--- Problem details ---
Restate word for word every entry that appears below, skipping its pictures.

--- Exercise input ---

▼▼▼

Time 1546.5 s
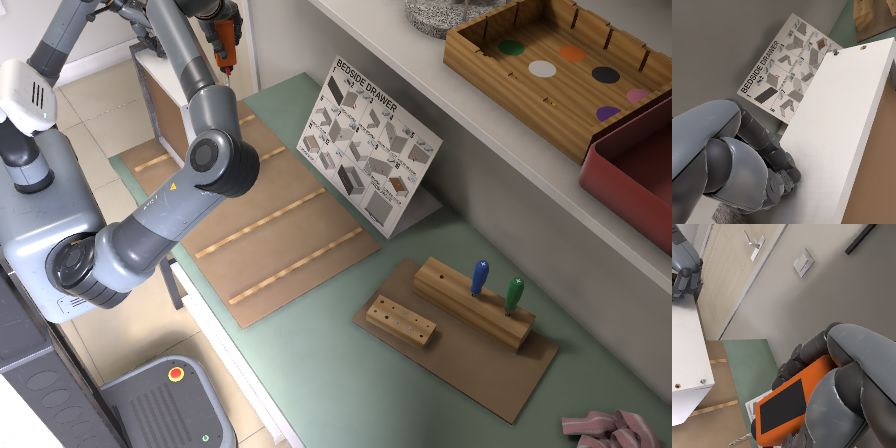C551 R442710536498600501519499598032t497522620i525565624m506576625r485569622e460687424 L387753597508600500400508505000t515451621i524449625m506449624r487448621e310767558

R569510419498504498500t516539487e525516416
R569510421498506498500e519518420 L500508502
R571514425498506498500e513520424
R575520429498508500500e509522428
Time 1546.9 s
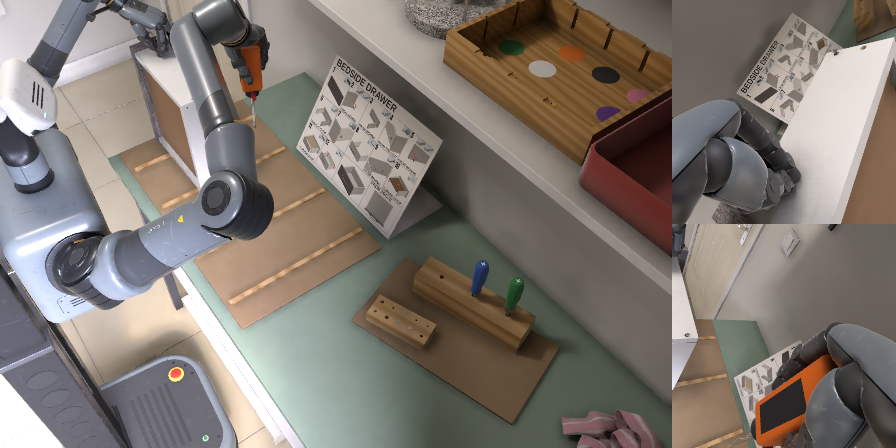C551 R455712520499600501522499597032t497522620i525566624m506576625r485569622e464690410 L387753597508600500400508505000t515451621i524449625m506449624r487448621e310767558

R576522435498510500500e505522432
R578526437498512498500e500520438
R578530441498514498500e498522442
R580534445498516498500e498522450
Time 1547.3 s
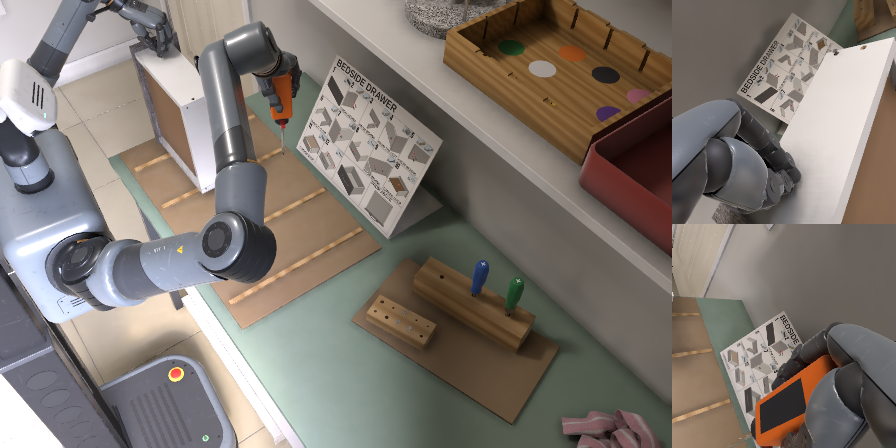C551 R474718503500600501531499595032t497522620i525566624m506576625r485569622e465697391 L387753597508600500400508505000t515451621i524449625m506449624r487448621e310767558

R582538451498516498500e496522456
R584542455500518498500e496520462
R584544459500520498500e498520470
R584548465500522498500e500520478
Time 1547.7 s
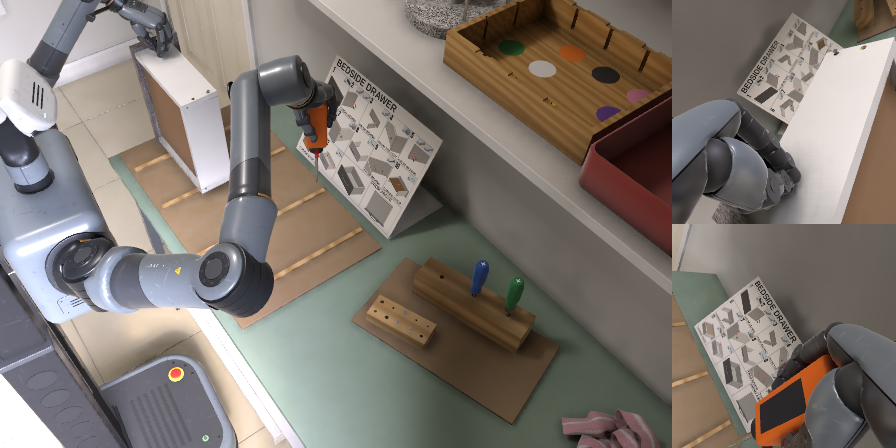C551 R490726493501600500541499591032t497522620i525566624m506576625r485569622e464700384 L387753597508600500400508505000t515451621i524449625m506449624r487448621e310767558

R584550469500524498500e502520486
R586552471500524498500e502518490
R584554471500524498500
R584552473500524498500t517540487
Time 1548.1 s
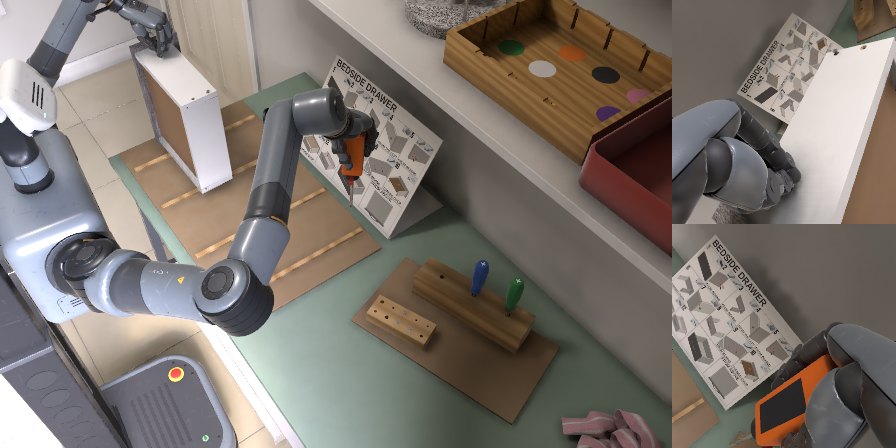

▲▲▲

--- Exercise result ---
Time 1546.5 s
C551 R442710536498600501519499598032t497522620i525565624m506576625r485569622e460687424 L387753597508600500400508505000t515451621i524449625m506449624r487448621e310767558

R569510419498504498500t516539487e525516416
R569510421498506498500e519518420 L500508502
R571514425498506498500e513520424
R575520429498508500500e509522428
Time 1546.9 s
C551 R455712520499600501522499597032t497522620i525566624m506576625r485569622e464690410 L387753597508600500400508505000t515451621i524449625m506449624r487448621e310767558

R576522435498510500500e505522432
R578526437498512498500e500520438
R578530441498514498500e498522442
R580534445498516498500e498522450
Time 1547.3 s
C551 R474718503500600501531499595032t497522620i525566624m506576625r485569622e465697391 L387753597508600500400508505000t515451621i524449625m506449624r487448621e310767558

R582538451498516498500e496522456
R584542455500518498500e496520462
R584544459500520498500e498520470
R584548465500522498500e500520478
Time 1547.7 s
C551 R490726493501600500541499591032t497522620i525566624m506576625r485569622e464700384 L387753597508600500400508505000t515451621i524449625m506449624r487448621e310767558

R584550469500524498500e502520486
R586552471500524498500e502518490
R584554471500524498500
R584552473500524498500t517540487
Time 1548.1 s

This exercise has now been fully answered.